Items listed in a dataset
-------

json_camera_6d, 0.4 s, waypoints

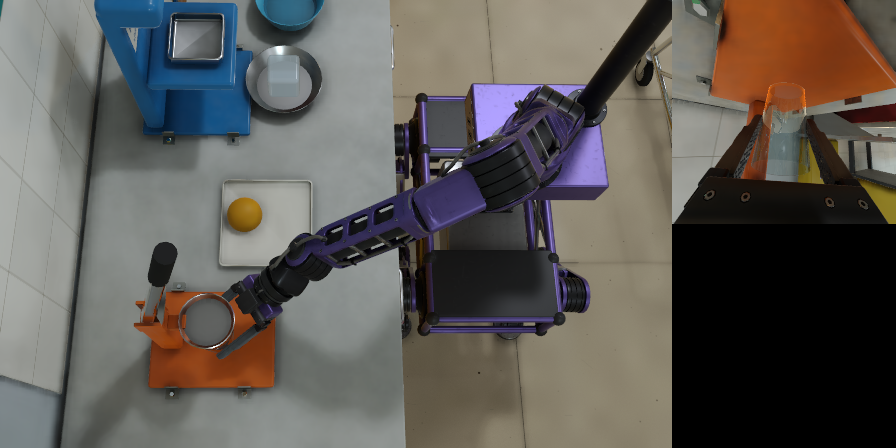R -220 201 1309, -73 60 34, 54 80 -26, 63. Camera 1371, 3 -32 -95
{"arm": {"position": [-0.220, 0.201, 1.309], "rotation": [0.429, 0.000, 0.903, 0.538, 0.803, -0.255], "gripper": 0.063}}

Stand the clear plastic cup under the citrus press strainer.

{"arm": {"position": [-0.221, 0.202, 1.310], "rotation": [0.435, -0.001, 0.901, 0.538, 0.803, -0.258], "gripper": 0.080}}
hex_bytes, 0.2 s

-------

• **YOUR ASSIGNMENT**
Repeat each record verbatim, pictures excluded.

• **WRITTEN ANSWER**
json_camera_6d, 0.4 s, waypoints

R -220 201 1309, -73 60 34, 54 80 -26, 63. Camera 1371, 3 -32 -95
{"arm": {"position": [-0.220, 0.201, 1.309], "rotation": [0.429, 0.000, 0.903, 0.538, 0.803, -0.255], "gripper": 0.063}}

Stand the clear plastic cup under the citrus press strainer.

{"arm": {"position": [-0.221, 0.202, 1.310], "rotation": [0.435, -0.001, 0.901, 0.538, 0.803, -0.258], "gripper": 0.080}}
hex_bytes, 0.2 s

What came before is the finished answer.